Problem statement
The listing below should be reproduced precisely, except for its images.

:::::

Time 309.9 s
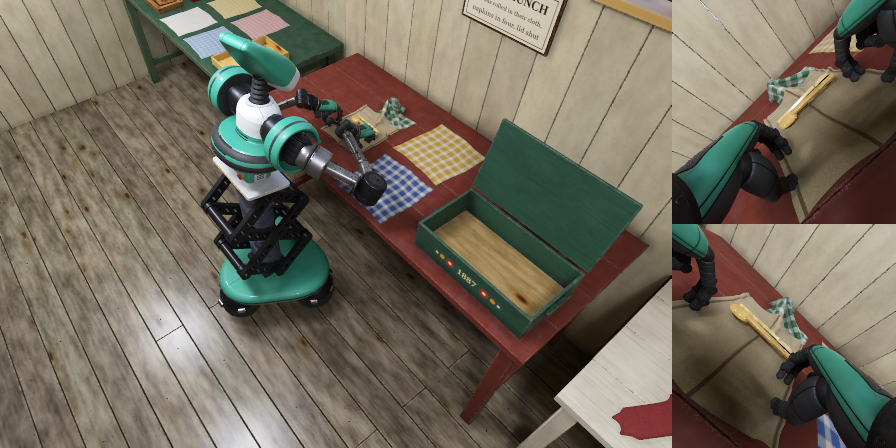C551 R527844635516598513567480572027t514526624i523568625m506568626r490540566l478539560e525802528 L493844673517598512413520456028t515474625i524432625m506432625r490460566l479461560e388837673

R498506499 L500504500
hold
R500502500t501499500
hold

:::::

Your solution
Time 309.9 s
C551 R527844635516598513567480572027t514526624i523568625m506568626r490540566l478539560e525802528 L493844673517598512413520456028t515474625i524432625m506432625r490460566l479461560e388837673

R498506499 L500504500
hold
R500502500t501499500
hold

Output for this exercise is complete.